Considering a memory leak is allocations without any reference isn't that impossible or am I missing something?
Edit: So what I'm counting as a memory leak is allocations which you no longer have any reference to in the code. Large numbers of accumulating allocations which you still have references to aren't the leaks I'm considering here.
I'm also only talking about normal state of the art G.C., It's been a while but I know cases like cyclical references don't trip them up. I don't need a specific answer for any language, this is just coming from a conversation I was having with a friend. We were talking about Actionscript and Java but I don't care for answers specific to those.
Edit2: From the sounds of it, there doesn't seem to be any reason code can completely lose the ability to reference an allocation and not have a GC be able to pick it up, but I'm still waiting for more to weigh in.

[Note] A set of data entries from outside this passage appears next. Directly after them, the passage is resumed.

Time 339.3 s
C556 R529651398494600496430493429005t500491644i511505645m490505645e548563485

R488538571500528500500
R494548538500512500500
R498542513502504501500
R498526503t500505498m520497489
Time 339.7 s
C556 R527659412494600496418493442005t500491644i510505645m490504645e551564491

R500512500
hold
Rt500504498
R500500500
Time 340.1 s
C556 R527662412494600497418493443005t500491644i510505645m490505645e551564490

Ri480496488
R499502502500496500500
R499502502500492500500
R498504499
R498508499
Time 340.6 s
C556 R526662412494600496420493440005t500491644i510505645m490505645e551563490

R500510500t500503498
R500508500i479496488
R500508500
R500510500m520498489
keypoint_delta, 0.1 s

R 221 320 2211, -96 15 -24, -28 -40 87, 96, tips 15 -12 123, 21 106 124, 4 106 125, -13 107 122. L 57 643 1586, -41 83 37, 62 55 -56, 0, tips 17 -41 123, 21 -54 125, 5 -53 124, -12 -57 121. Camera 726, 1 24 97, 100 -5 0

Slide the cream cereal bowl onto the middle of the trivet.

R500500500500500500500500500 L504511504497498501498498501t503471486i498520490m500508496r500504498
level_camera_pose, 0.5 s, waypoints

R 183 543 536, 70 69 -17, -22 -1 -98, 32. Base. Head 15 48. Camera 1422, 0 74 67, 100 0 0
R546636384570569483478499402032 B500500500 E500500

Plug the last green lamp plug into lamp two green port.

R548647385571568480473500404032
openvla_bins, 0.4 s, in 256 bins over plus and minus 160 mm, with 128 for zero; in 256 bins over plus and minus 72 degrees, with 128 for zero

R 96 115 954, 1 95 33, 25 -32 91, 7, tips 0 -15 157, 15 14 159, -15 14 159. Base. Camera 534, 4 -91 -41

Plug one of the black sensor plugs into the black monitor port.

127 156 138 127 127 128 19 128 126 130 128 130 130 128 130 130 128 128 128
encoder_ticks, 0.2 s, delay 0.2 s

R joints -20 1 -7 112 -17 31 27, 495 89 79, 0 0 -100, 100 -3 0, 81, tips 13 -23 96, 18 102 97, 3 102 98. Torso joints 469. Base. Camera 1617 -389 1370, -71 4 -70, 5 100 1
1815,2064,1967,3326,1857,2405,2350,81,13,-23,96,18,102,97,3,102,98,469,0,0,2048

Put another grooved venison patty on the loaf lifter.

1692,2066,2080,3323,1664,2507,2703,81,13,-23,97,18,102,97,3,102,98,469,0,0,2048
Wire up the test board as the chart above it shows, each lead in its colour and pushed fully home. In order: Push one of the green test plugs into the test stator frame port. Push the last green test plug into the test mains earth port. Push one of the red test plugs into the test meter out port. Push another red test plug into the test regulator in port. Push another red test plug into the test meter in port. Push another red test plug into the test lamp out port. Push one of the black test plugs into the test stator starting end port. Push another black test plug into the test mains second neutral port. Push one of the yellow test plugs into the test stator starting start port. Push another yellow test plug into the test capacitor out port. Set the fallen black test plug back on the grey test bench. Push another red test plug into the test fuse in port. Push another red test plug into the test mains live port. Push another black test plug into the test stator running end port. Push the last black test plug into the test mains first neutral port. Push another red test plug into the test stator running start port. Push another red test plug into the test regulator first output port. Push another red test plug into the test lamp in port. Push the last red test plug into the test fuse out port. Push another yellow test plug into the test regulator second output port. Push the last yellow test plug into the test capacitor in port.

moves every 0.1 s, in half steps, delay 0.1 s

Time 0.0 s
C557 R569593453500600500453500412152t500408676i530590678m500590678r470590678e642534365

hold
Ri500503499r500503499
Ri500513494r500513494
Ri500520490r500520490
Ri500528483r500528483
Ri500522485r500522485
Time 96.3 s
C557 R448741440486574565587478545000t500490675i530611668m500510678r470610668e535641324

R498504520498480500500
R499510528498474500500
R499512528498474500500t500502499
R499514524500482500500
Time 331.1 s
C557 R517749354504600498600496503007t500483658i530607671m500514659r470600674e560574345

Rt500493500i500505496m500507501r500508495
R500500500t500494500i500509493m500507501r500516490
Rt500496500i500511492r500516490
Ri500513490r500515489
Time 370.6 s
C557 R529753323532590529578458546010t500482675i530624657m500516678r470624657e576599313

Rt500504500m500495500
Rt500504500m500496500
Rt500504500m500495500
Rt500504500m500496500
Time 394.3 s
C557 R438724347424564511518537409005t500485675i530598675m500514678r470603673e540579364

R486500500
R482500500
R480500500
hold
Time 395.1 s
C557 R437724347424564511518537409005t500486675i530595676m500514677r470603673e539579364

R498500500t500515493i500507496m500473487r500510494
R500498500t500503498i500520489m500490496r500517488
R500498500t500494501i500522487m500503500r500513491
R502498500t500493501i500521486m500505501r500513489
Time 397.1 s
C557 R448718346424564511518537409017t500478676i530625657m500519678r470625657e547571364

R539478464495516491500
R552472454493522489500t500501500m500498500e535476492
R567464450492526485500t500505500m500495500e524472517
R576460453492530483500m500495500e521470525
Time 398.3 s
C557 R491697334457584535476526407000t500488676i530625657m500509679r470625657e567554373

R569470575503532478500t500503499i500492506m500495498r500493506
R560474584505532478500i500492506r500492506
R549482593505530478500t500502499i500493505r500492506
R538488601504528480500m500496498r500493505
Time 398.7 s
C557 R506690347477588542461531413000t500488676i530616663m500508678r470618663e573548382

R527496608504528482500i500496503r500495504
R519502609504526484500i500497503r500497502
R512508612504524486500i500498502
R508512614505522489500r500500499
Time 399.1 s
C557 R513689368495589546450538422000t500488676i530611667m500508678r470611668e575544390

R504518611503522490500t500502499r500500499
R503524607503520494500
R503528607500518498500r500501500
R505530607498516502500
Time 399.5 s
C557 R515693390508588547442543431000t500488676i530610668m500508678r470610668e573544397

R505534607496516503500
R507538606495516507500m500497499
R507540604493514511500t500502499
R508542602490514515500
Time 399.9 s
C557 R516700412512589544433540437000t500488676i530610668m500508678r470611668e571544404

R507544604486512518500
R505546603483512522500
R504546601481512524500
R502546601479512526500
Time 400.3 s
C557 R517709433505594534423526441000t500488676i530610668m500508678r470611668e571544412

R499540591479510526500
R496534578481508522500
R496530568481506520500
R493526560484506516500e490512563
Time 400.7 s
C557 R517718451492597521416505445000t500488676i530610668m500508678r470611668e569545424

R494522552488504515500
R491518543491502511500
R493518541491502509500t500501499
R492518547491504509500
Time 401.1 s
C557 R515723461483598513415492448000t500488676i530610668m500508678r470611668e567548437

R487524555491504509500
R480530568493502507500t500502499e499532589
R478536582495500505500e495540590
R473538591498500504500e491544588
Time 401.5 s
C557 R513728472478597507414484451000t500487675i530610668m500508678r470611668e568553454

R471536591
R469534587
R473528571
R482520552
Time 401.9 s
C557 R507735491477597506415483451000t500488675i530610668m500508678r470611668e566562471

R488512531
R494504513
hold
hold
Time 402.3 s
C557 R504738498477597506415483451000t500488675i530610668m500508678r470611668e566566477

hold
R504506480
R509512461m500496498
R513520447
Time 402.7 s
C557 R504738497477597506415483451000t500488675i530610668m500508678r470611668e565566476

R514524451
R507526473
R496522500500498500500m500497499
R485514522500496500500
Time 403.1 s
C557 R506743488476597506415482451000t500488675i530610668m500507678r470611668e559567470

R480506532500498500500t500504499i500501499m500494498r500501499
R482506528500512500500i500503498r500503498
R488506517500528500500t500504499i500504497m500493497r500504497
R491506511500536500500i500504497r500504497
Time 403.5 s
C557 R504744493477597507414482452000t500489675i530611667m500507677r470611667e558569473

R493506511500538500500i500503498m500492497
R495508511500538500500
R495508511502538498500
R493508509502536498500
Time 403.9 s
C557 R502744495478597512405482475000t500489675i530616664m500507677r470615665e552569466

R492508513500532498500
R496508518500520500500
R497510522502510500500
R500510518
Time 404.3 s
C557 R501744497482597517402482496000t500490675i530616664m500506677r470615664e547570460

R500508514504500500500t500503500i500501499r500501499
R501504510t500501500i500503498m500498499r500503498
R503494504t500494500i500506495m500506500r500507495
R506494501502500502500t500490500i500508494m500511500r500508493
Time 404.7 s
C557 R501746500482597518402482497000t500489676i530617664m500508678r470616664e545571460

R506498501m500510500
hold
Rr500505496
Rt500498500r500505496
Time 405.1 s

If your question is really this:
Considering a memory leak is allocations without any reference isn't
that impossible or am I missing something?
Then the answer is "yes, that's impossible" because a properly implemented garbage collector will reclaim all allocations that don't have active references.
However, you can definitely have a "memory leak" in (for example) Java. My definition of a "memory leak" is an allocation that still has an active reference (so that it won't be reclaimed by the garbage collector) but the programmer doesn't know that the object isn't reclaimable (ie: for the programmer, this object is dead and should be reclaimed). A simple example is something like this:
ObjectA -> ObjectB
In this example, ObjectA is an object in active use in the code. However, ObjectA contains a reference to ObjectB that is effectively dead (ie: ObjectB has been allocated and used and is now, from the programmer's perspective, dead) but the programmer forgot to set the reference in ObjectA to null. In this case, ObjectB has been "leaked".
Doesn't sound like a big problem, but there are situations where these leaks are cumulative. Let's imagine that ObjectA and ObjectB are actually instances of the same class. And this problem that the programmer forgot to set the reference to null happens every time such an instance is used. Eventually you end up with something like this:
ObjectA -> ObjectB -> ObjectC -> ObjectD -> ObjectE -> ObjectF -> ObjectG -> ObjectH -> etc...
Now ObjectB through ObjectH are all leaked. And problems like this will (eventually) cause your program to crash. Even with a properly implemented garbage collector.

To decide whether a program has a memory leak, one must first define what a leak is. I would define a program as having a memory leak if there exists some state S and series of inputs I such that:
If the program is in state `S` and it receives inputs `I`, it will still be in state `S` (if it doesn't crash), but...
The amount of memory required to repeat the above sequence `N` times will increase without bound.
It is definitely possible for programs that run entirely within garbage-collected frameworks to have memory leaks as defined above. A common way in which that can occur is with event subscriptions.
Suppose a thread-safe collection exposes a CollectionModified event, and the IEnumerator<T> returned by its IEnumerable<T>.GetEnumerator() method subscribes to that event on creation, and unsubscribes on Dispose; the event is used to allow enumeration to proceed sensibly even when the collection is modified (e.g. ensuring that objects are in the collection continuously throughout the enumeration will be returned exactly once; those that exist during part of it will be returned no more than once). Now suppose a long-lived instance of that collection class is created, and some particular input will cause it to be enumerated. If the CollectionModified event holds a strong reference to every non-disposed IEnumerator<T>, then repeatedly enumerating the collection will create and subscribe an unbounded number of enumerator objects. Memory leak.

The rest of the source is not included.